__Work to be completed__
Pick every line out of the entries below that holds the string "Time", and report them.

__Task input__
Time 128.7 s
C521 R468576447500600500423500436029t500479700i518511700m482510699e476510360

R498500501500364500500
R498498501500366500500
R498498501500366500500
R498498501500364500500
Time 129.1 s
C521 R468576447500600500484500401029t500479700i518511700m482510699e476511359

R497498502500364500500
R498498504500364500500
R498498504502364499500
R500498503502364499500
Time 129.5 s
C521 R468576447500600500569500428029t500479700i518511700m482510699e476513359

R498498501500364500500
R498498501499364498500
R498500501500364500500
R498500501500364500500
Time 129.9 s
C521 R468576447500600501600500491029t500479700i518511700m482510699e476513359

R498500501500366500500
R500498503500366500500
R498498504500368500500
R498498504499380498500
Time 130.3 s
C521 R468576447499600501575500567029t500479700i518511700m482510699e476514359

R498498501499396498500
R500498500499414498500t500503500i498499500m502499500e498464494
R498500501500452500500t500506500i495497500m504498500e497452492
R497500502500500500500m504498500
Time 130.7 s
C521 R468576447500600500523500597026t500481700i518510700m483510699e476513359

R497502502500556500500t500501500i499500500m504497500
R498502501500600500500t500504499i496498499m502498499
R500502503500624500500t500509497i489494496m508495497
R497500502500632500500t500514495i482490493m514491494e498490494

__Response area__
Time 128.7 s
Time 129.1 s
Time 129.5 s
Time 129.9 s
Time 130.3 s
Time 130.7 s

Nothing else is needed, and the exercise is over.